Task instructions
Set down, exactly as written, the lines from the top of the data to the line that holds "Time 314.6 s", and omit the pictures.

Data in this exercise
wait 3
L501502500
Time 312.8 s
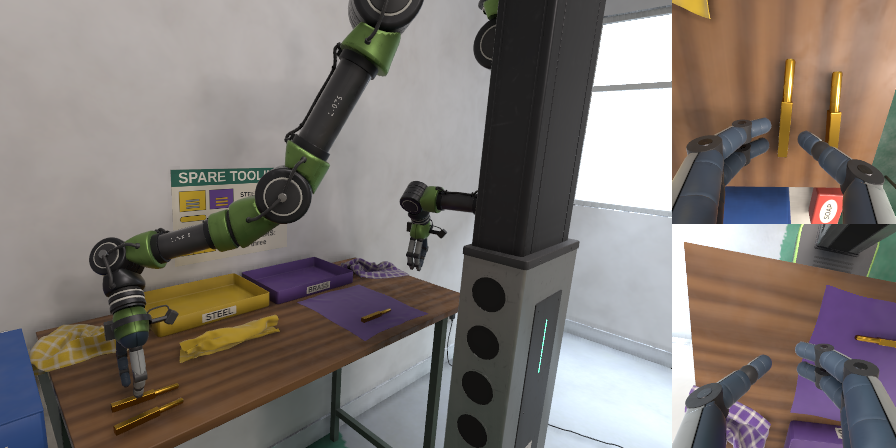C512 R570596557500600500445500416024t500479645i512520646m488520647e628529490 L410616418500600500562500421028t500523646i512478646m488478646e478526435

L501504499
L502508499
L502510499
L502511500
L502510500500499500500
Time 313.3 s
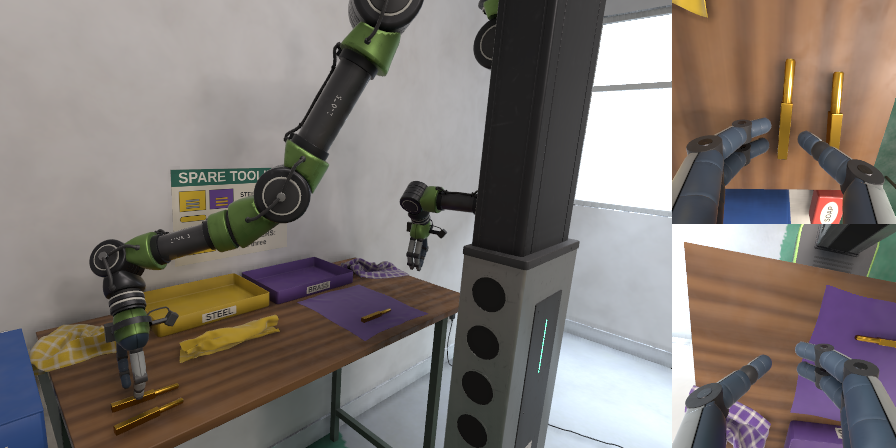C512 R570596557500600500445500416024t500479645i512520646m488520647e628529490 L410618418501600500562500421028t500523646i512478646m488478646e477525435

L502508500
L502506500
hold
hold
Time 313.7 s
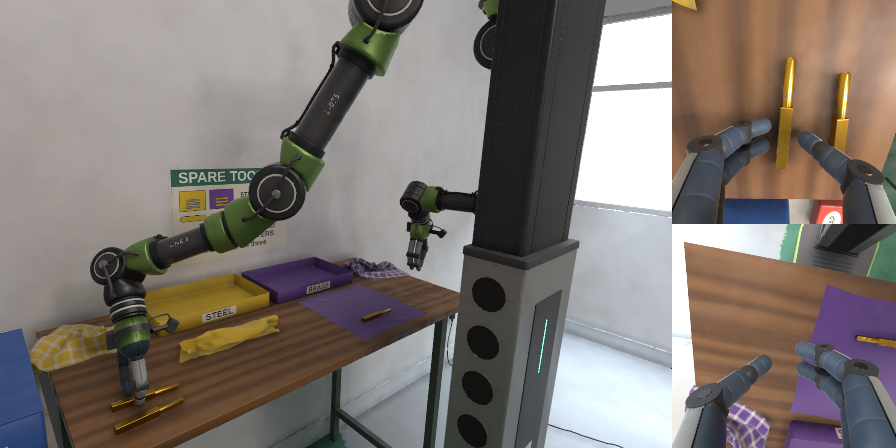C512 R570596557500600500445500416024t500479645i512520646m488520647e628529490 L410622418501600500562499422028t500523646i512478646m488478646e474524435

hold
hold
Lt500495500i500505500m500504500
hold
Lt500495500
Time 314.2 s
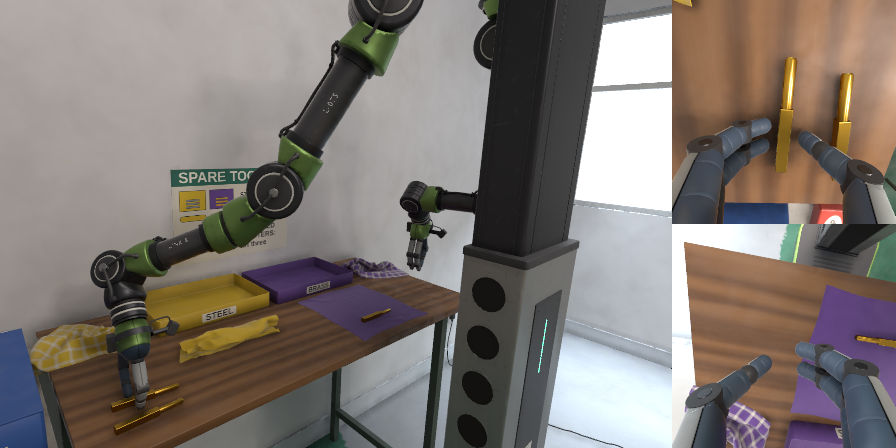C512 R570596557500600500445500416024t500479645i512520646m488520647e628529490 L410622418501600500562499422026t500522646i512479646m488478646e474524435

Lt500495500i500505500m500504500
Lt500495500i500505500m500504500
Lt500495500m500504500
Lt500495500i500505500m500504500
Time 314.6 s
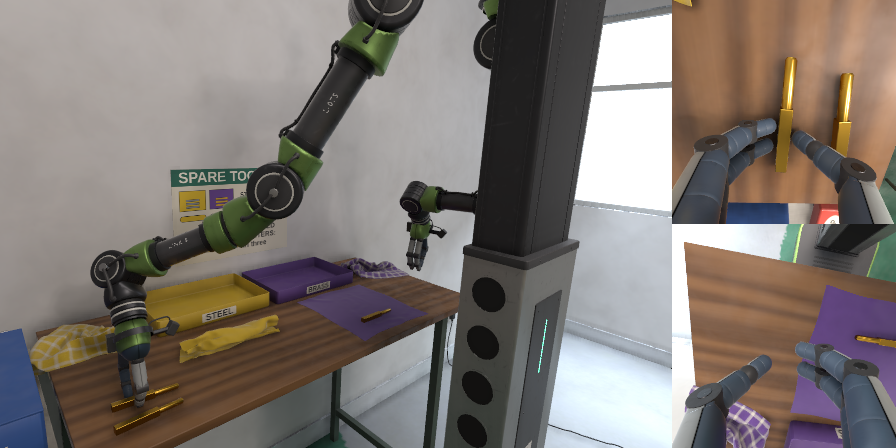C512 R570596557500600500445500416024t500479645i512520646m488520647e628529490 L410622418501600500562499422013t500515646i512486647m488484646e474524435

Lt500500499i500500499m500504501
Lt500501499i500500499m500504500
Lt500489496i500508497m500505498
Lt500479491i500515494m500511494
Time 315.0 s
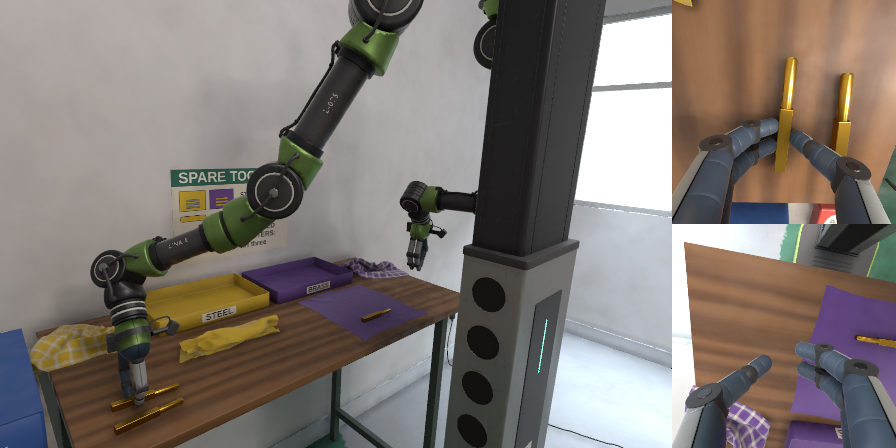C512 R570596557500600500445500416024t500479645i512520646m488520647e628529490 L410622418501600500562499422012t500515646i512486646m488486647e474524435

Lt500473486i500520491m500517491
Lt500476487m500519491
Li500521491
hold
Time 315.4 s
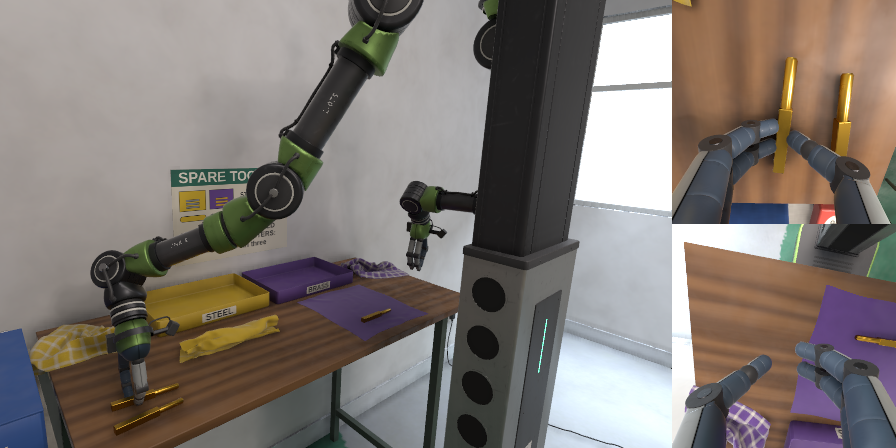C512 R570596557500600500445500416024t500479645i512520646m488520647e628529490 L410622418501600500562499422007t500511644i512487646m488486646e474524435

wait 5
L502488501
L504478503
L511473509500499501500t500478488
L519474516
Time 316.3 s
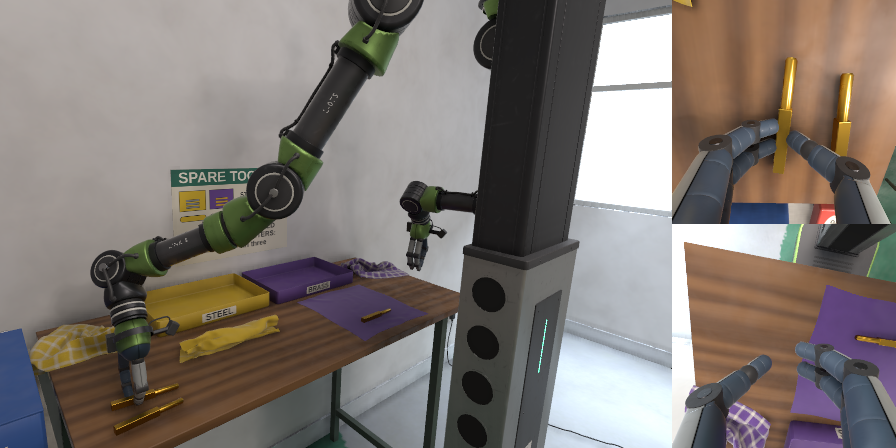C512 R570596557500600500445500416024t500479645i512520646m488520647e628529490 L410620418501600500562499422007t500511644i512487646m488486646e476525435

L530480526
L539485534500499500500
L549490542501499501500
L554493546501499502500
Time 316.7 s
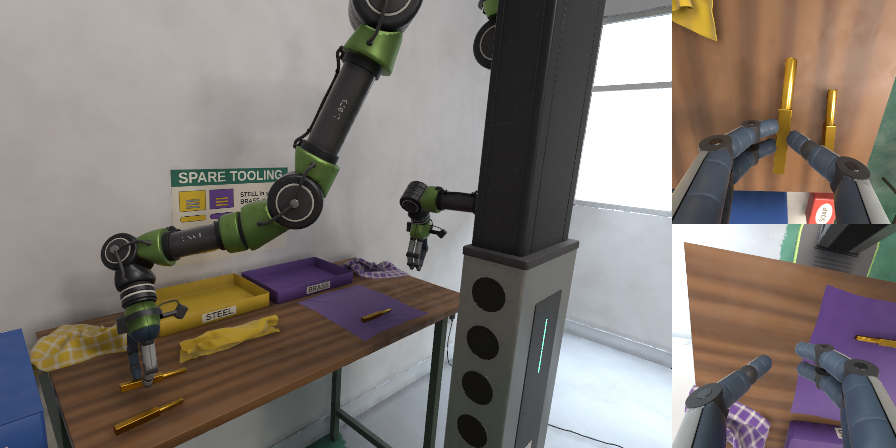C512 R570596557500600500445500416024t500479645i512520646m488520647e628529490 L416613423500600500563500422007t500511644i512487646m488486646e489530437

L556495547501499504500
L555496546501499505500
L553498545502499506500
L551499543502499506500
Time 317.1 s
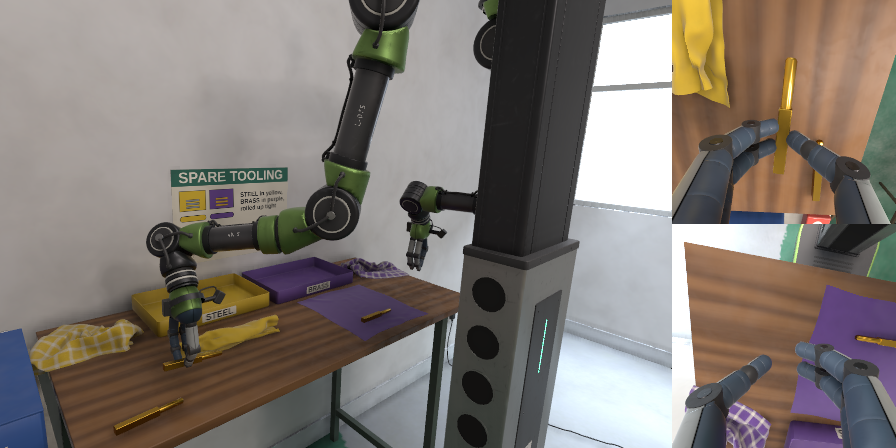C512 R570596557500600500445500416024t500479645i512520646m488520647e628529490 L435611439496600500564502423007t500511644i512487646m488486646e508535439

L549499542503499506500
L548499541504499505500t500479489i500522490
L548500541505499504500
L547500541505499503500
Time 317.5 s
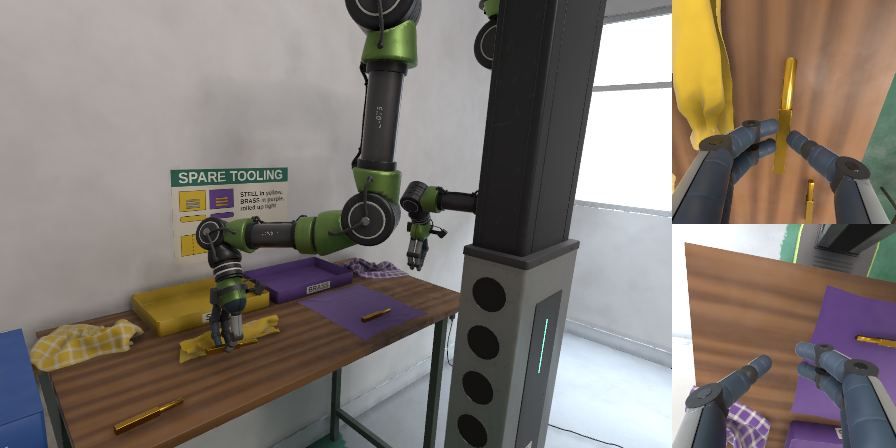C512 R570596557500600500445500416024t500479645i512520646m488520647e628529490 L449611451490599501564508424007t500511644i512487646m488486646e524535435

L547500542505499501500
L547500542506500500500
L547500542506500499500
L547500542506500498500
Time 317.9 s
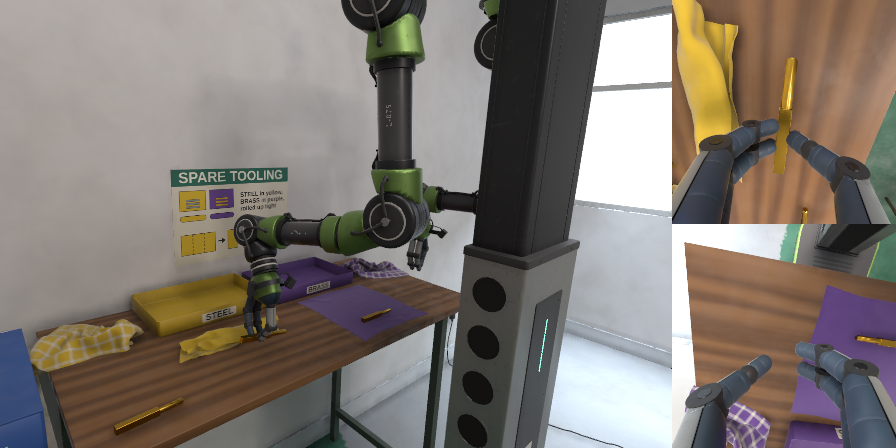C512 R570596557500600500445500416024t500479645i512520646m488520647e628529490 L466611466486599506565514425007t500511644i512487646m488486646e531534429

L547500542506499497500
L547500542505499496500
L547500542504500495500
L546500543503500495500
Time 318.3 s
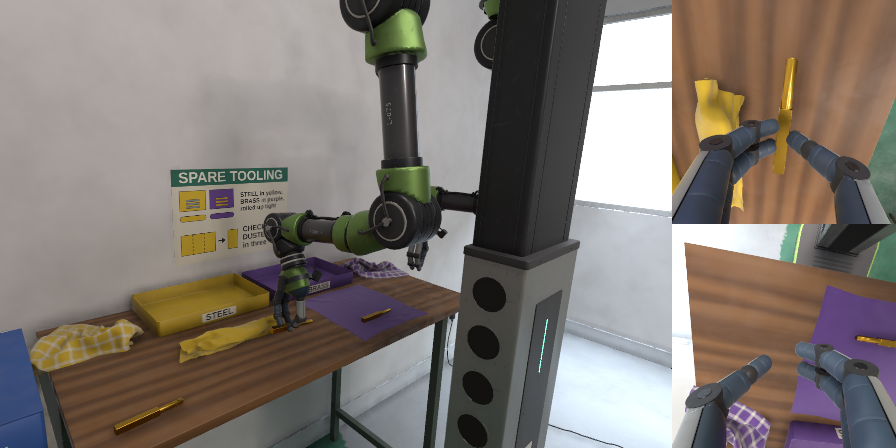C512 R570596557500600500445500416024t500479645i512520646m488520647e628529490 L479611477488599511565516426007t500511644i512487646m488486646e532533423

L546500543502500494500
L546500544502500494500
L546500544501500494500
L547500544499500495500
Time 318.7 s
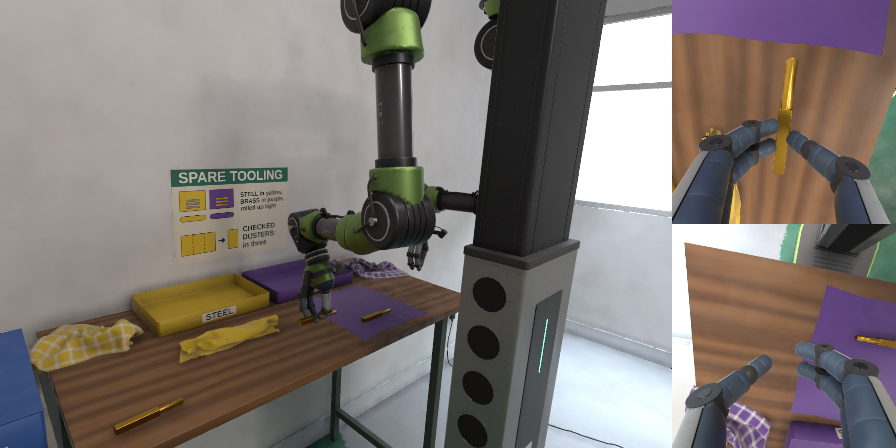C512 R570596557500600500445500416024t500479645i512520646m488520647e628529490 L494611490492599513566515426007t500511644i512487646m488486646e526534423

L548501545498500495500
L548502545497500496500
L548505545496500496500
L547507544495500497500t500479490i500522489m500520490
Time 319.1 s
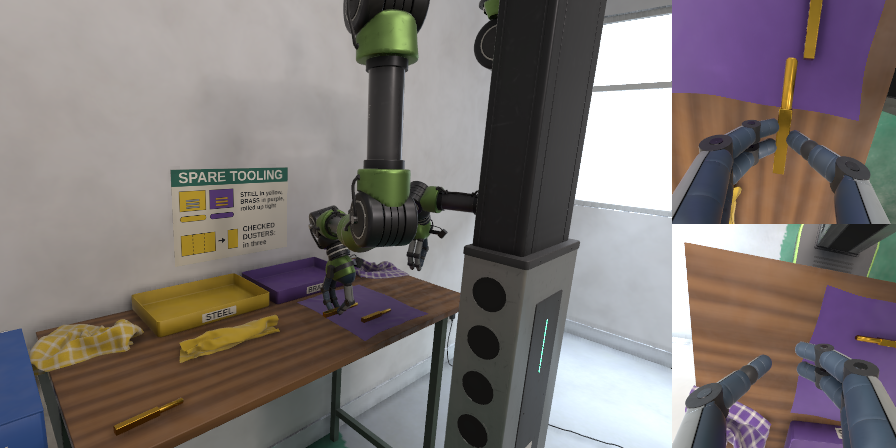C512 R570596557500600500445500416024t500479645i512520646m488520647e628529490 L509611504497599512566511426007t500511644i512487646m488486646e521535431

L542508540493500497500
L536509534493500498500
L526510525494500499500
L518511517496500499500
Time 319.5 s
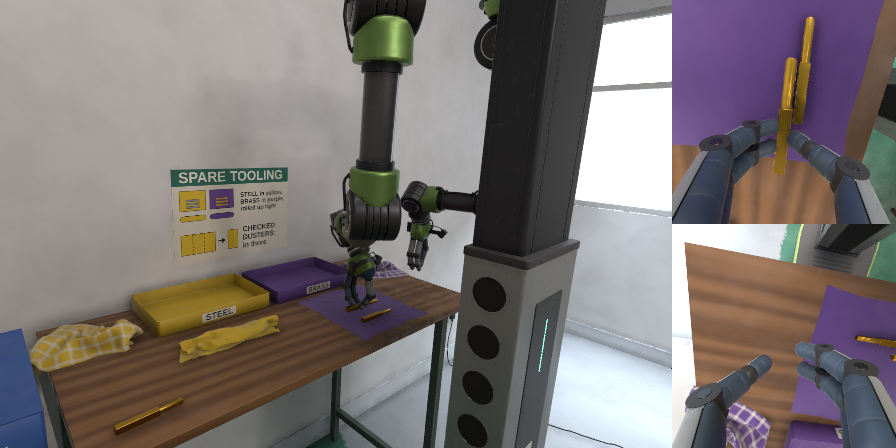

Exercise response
wait 3
L501502500
Time 312.8 s
C512 R570596557500600500445500416024t500479645i512520646m488520647e628529490 L410616418500600500562500421028t500523646i512478646m488478646e478526435

L501504499
L502508499
L502510499
L502511500
L502510500500499500500
Time 313.3 s
C512 R570596557500600500445500416024t500479645i512520646m488520647e628529490 L410618418501600500562500421028t500523646i512478646m488478646e477525435

L502508500
L502506500
hold
hold
Time 313.7 s
C512 R570596557500600500445500416024t500479645i512520646m488520647e628529490 L410622418501600500562499422028t500523646i512478646m488478646e474524435

hold
hold
Lt500495500i500505500m500504500
hold
Lt500495500
Time 314.2 s
C512 R570596557500600500445500416024t500479645i512520646m488520647e628529490 L410622418501600500562499422026t500522646i512479646m488478646e474524435

Lt500495500i500505500m500504500
Lt500495500i500505500m500504500
Lt500495500m500504500
Lt500495500i500505500m500504500
Time 314.6 s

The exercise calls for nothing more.